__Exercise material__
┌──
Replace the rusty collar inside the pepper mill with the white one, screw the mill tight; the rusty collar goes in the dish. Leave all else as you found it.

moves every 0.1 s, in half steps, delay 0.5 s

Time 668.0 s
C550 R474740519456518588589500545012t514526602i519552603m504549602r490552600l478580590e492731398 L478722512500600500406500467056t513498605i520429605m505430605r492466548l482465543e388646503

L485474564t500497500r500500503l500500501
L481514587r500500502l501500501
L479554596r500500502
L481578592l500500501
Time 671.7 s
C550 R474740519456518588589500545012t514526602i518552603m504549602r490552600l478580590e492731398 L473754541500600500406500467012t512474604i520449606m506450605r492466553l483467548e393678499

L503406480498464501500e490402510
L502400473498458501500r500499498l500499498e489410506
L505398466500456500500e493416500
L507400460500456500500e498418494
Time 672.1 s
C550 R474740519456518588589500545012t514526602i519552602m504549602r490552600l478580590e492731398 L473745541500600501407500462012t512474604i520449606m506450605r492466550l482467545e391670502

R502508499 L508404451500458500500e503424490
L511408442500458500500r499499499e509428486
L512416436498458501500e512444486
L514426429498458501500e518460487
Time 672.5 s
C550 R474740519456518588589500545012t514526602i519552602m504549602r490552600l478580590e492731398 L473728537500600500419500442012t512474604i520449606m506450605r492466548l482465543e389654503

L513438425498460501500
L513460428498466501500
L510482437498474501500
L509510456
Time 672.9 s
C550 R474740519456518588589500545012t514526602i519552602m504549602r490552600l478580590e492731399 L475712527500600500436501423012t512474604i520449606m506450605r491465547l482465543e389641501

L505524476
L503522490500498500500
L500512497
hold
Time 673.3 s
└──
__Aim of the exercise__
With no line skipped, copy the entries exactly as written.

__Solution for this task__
Replace the rusty collar inside the pepper mill with the white one, screw the mill tight; the rusty collar goes in the dish. Leave all else as you found it.

moves every 0.1 s, in half steps, delay 0.5 s

Time 668.0 s
C550 R474740519456518588589500545012t514526602i519552603m504549602r490552600l478580590e492731398 L478722512500600500406500467056t513498605i520429605m505430605r492466548l482465543e388646503

L485474564t500497500r500500503l500500501
L481514587r500500502l501500501
L479554596r500500502
L481578592l500500501
Time 671.7 s
C550 R474740519456518588589500545012t514526602i518552603m504549602r490552600l478580590e492731398 L473754541500600500406500467012t512474604i520449606m506450605r492466553l483467548e393678499

L503406480498464501500e490402510
L502400473498458501500r500499498l500499498e489410506
L505398466500456500500e493416500
L507400460500456500500e498418494
Time 672.1 s
C550 R474740519456518588589500545012t514526602i519552602m504549602r490552600l478580590e492731398 L473745541500600501407500462012t512474604i520449606m506450605r492466550l482467545e391670502

R502508499 L508404451500458500500e503424490
L511408442500458500500r499499499e509428486
L512416436498458501500e512444486
L514426429498458501500e518460487
Time 672.5 s
C550 R474740519456518588589500545012t514526602i519552602m504549602r490552600l478580590e492731398 L473728537500600500419500442012t512474604i520449606m506450605r492466548l482465543e389654503

L513438425498460501500
L513460428498466501500
L510482437498474501500
L509510456
Time 672.9 s
C550 R474740519456518588589500545012t514526602i519552602m504549602r490552600l478580590e492731399 L475712527500600500436501423012t512474604i520449606m506450605r491465547l482465543e389641501

L505524476
L503522490500498500500
L500512497
hold
Time 673.3 s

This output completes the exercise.